Août 2047
Les combattants de chair et d’os ont laissé place aux drones contrôlés par intelligence artificielle. Cette course à l’armement conduit deux superpuissances au bord du gouffre.
Au moment où Wang Min entend s’approcher le bourdonnement si caractéristique de l’essaim de drones du Guoanbu, le puissant service de renseignement chinois, il comprend que la guerre est proche. « Dans deux ou trois jours au mieux », pense le sexagénaire en bondissant hors du lit. Aussitôt arrivé sur le toit de son luxueux duplex, au sommet d’un des immeubles les plus modernes de Shenzhen, il s’engouffre dans le drone principal. Puis, protégé par une escouade d’une quinzaine d’engins, il s’envole en direction du centre de commandement opérationnel du comité central du Parti communiste chinois (PCC) le plus proche. Ce n’est qu’une fois descendu dans le bunker sécurisé qu’il comprend la situation : un automate spatial survolant Taïwan a identifié, dans la nuit, des rampes de lancement de drones américains ainsi que des hubs portuaires pour navires autonomes sur la côte ouest de l’île. À moins de 200 kilomètres de la République populaire. La réponse du comité central doit être ferme et immédiate.

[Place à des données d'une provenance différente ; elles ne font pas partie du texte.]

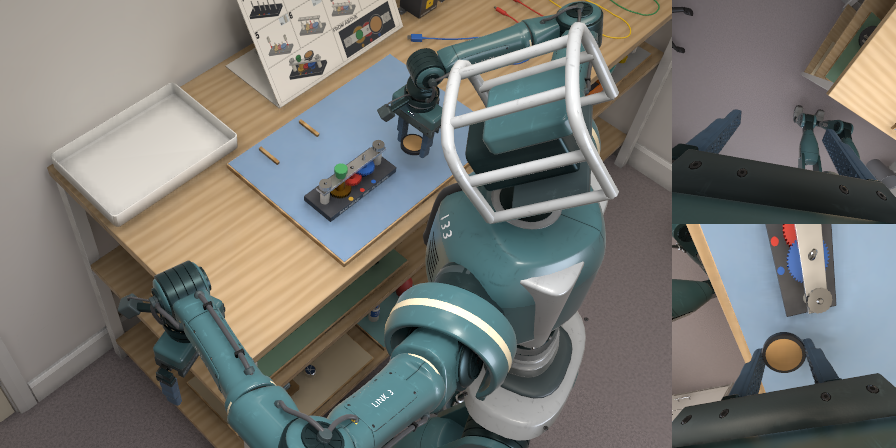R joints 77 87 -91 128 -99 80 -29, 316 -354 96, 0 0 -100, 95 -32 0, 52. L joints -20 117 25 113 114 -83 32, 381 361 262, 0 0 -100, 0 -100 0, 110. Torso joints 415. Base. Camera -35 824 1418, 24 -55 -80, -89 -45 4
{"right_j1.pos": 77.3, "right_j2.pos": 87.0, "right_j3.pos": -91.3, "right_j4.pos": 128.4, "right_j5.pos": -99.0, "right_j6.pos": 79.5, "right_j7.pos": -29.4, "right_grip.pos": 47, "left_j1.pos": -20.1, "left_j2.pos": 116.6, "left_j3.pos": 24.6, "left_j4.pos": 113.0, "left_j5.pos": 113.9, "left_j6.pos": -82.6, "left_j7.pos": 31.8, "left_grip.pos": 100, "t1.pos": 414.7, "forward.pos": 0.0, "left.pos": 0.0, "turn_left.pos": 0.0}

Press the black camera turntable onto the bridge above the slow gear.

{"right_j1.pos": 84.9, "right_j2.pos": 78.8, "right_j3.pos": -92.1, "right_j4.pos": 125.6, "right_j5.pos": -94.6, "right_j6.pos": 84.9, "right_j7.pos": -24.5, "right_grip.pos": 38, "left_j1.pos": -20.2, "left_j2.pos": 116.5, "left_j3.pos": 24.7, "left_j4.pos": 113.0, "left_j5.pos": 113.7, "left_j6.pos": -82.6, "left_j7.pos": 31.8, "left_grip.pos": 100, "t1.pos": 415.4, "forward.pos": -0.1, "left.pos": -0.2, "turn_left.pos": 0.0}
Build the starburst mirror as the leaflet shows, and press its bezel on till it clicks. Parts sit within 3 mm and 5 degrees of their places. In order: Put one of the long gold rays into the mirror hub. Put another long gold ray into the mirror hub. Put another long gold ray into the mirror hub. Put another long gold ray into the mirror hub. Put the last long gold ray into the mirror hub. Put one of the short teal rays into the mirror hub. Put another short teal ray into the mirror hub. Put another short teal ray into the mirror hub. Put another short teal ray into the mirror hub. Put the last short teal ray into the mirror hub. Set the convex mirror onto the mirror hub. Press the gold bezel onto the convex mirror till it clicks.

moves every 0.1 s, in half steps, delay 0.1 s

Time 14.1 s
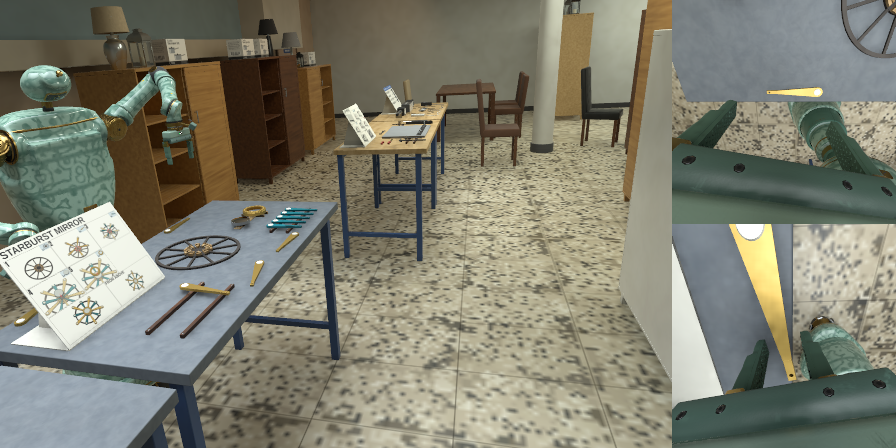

L’heure est à la riposte, et c’est pour cela que Wang Min a été tiré de son sommeil en pleine nuit par une colonne de drones. Il est l’un des hommes les plus puissants de cette moitié du XXIe siècle. Alors qu’il était étudiant à l’université des sciences et technologies de Hong Kong, il développa, avec son camarade universitaire Frank Wang, un prototype de quadricoptère téléo-péré, piloté à distance. Dans la foulée, ils avaient tous deux lancé, en 2006, à Shenzhen, leur entreprise : DJI pour Da Jiang Innovation, « l’innovation sans limite ». La firme s’est rapidement imposée sur le marché international du drone civil. À l’époque, cela lui valut le surnom de « l’Apple de Shenzhen ». Impossible pour l’américain Skydio ou même le français Parrot de rivaliser. Ils ont fait partie de ces entrepreneurs chinois qui ont redéfini la notion de Made in China pour en faire un gage de qualité et d’excellence. Depuis le début des années 2000, Shenzhen a progressivement cessé d’être la capitale mondiale des ateliers clandestins de contrefaçons pour devenir le laboratoire de l’innovation technologique. La ville a su tirer avantage de sa proximité avec les chaînes d’approvisionnement mondiales de pièces et de composants électroniques. Et le duo y imposa son règne. Ils n’étaient, en 2020, qu’à la 102˝ place du classement Forbes, avec une fortune alors estimée à quatre milliards d’euros chacun.